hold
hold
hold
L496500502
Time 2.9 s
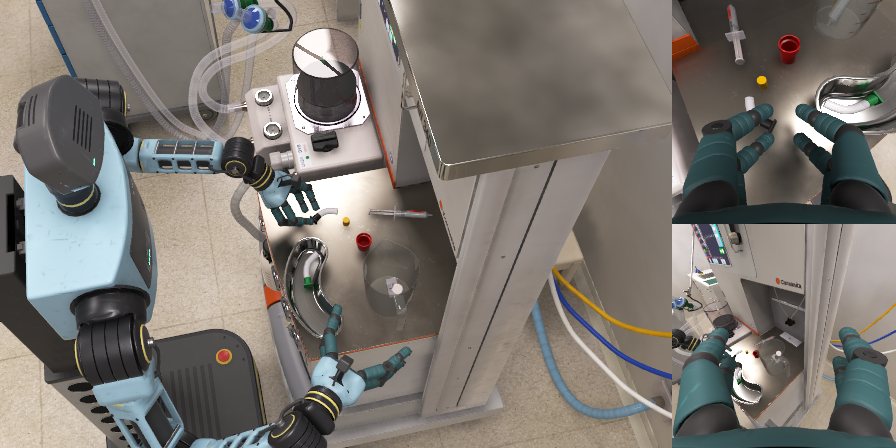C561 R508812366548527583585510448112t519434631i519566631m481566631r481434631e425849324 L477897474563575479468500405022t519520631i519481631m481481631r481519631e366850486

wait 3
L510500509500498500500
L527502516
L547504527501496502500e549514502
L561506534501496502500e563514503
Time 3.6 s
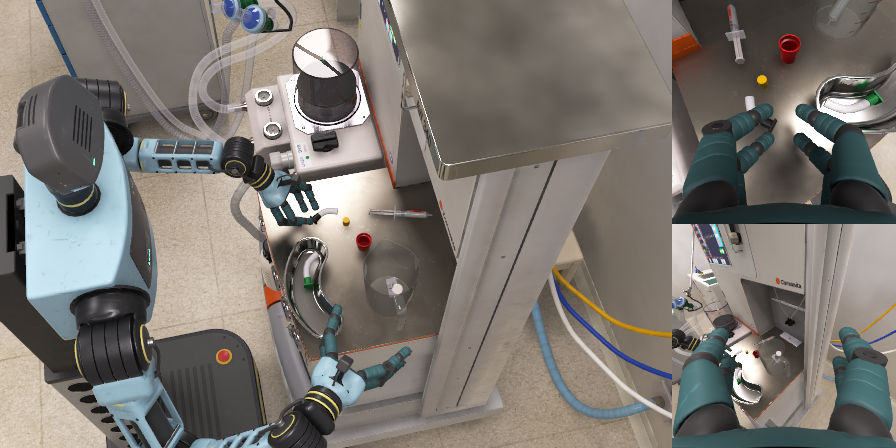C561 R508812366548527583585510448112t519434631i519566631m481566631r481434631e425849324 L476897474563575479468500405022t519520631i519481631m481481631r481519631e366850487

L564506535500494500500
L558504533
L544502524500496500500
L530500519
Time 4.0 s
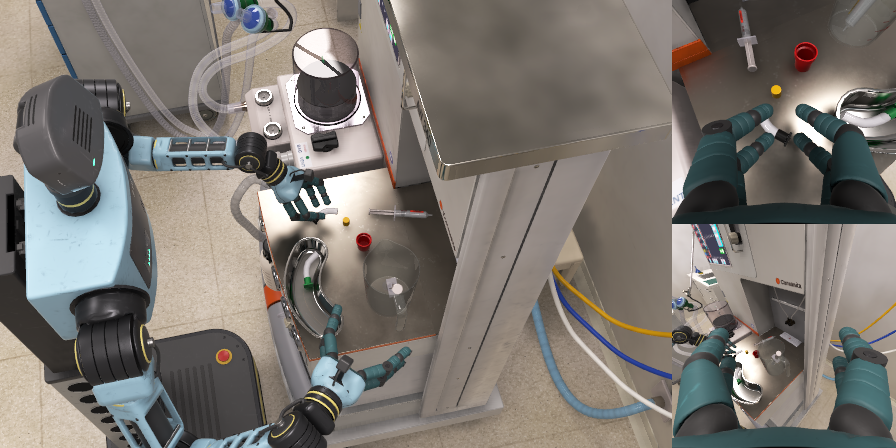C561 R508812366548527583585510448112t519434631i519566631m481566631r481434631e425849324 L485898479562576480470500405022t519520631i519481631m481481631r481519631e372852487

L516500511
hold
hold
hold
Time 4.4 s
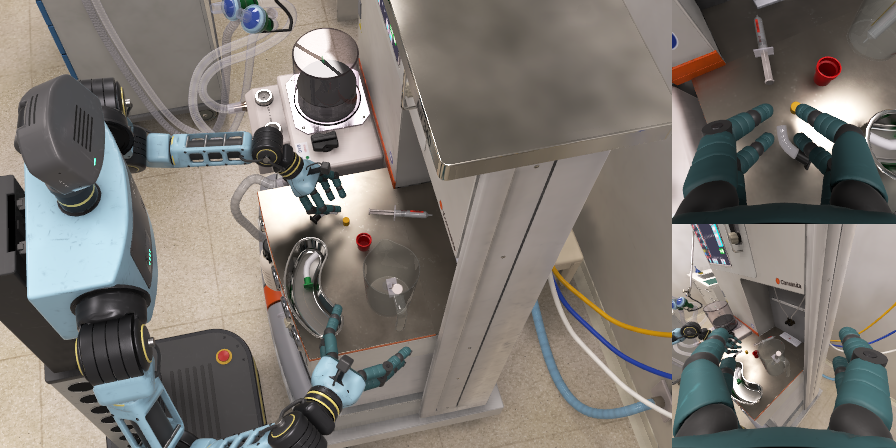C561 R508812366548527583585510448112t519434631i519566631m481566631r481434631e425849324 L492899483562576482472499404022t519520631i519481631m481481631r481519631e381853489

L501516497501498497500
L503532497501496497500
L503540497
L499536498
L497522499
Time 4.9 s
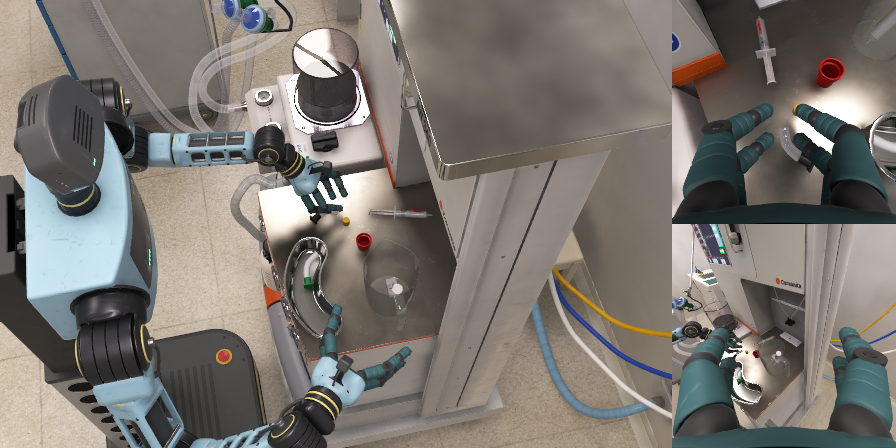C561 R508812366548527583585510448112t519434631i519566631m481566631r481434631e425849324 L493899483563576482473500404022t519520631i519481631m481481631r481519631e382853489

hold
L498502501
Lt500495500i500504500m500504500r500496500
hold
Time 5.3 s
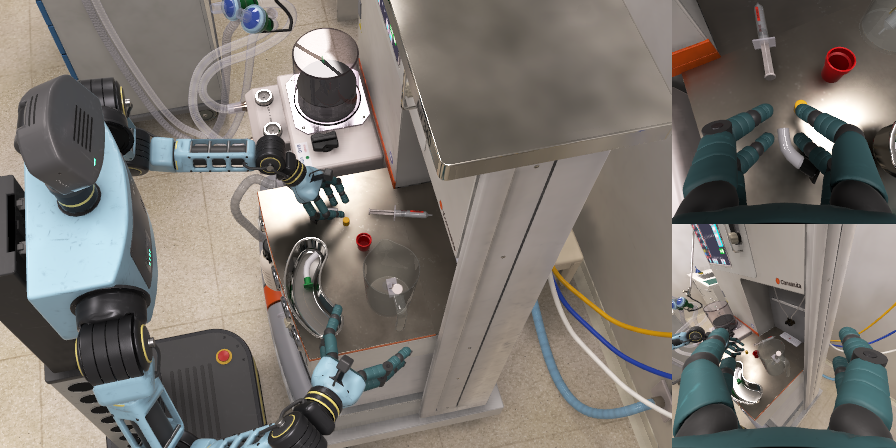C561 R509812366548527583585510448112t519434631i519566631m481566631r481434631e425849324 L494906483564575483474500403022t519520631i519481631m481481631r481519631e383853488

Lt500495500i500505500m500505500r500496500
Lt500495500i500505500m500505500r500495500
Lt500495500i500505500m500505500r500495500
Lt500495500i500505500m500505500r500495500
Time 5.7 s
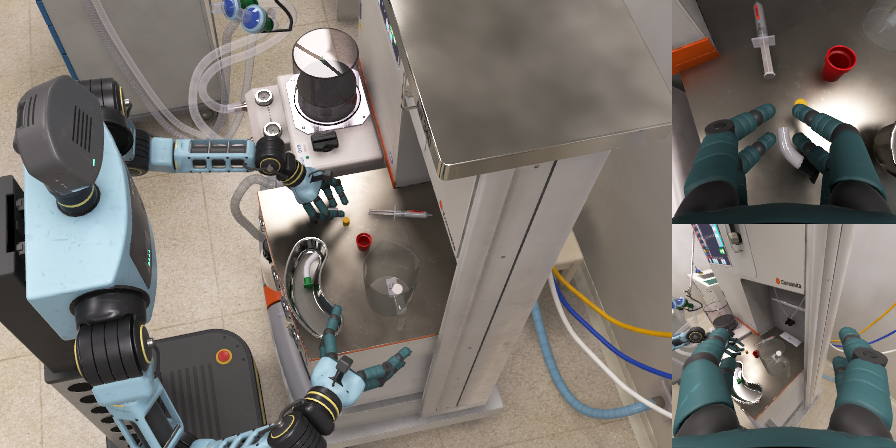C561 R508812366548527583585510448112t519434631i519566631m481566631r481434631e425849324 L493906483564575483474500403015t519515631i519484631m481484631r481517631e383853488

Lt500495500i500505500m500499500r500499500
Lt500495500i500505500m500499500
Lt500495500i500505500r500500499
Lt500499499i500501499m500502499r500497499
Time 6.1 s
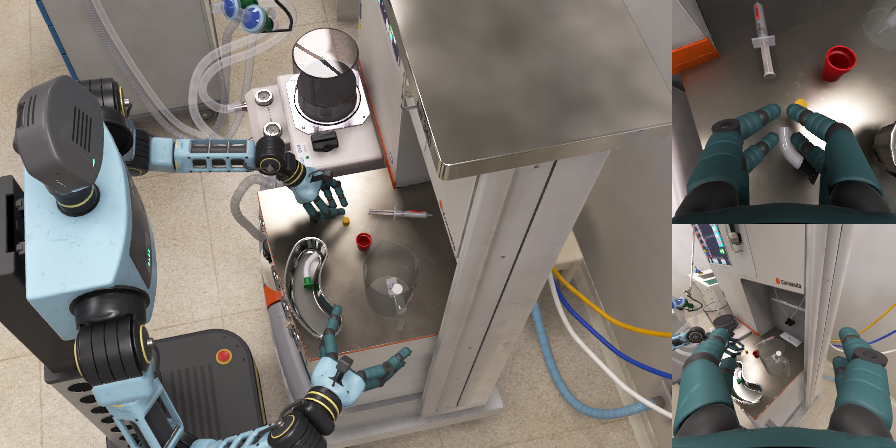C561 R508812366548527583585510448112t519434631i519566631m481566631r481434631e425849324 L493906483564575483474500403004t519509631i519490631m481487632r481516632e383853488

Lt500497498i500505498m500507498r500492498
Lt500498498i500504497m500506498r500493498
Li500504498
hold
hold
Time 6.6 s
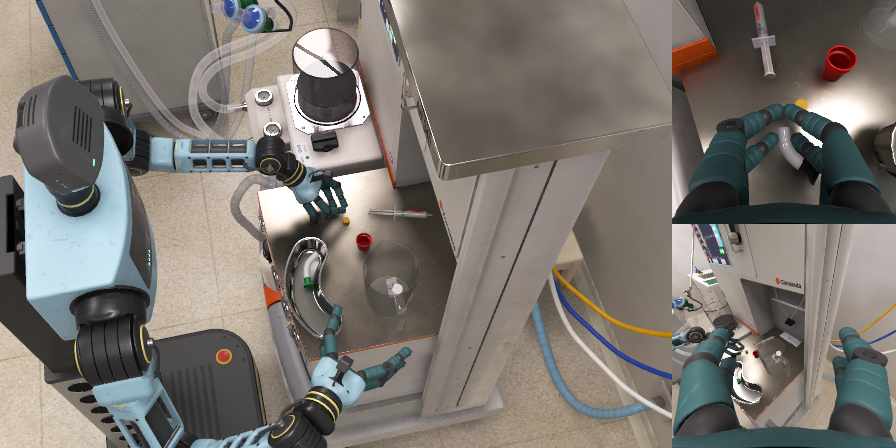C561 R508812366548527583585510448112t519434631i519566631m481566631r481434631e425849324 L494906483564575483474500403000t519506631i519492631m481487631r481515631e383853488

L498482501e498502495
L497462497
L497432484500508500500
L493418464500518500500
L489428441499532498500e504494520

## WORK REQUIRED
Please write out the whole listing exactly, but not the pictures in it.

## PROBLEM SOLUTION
hold
hold
hold
L496500502
Time 2.9 s
C561 R508812366548527583585510448112t519434631i519566631m481566631r481434631e425849324 L477897474563575479468500405022t519520631i519481631m481481631r481519631e366850486

wait 3
L510500509500498500500
L527502516
L547504527501496502500e549514502
L561506534501496502500e563514503
Time 3.6 s
C561 R508812366548527583585510448112t519434631i519566631m481566631r481434631e425849324 L476897474563575479468500405022t519520631i519481631m481481631r481519631e366850487

L564506535500494500500
L558504533
L544502524500496500500
L530500519
Time 4.0 s
C561 R508812366548527583585510448112t519434631i519566631m481566631r481434631e425849324 L485898479562576480470500405022t519520631i519481631m481481631r481519631e372852487

L516500511
hold
hold
hold
Time 4.4 s
C561 R508812366548527583585510448112t519434631i519566631m481566631r481434631e425849324 L492899483562576482472499404022t519520631i519481631m481481631r481519631e381853489

L501516497501498497500
L503532497501496497500
L503540497
L499536498
L497522499
Time 4.9 s
C561 R508812366548527583585510448112t519434631i519566631m481566631r481434631e425849324 L493899483563576482473500404022t519520631i519481631m481481631r481519631e382853489

hold
L498502501
Lt500495500i500504500m500504500r500496500
hold
Time 5.3 s
C561 R509812366548527583585510448112t519434631i519566631m481566631r481434631e425849324 L494906483564575483474500403022t519520631i519481631m481481631r481519631e383853488

Lt500495500i500505500m500505500r500496500
Lt500495500i500505500m500505500r500495500
Lt500495500i500505500m500505500r500495500
Lt500495500i500505500m500505500r500495500
Time 5.7 s
C561 R508812366548527583585510448112t519434631i519566631m481566631r481434631e425849324 L493906483564575483474500403015t519515631i519484631m481484631r481517631e383853488

Lt500495500i500505500m500499500r500499500
Lt500495500i500505500m500499500
Lt500495500i500505500r500500499
Lt500499499i500501499m500502499r500497499
Time 6.1 s
C561 R508812366548527583585510448112t519434631i519566631m481566631r481434631e425849324 L493906483564575483474500403004t519509631i519490631m481487632r481516632e383853488

Lt500497498i500505498m500507498r500492498
Lt500498498i500504497m500506498r500493498
Li500504498
hold
hold
Time 6.6 s
C561 R508812366548527583585510448112t519434631i519566631m481566631r481434631e425849324 L494906483564575483474500403000t519506631i519492631m481487631r481515631e383853488

L498482501e498502495
L497462497
L497432484500508500500
L493418464500518500500
L489428441499532498500e504494520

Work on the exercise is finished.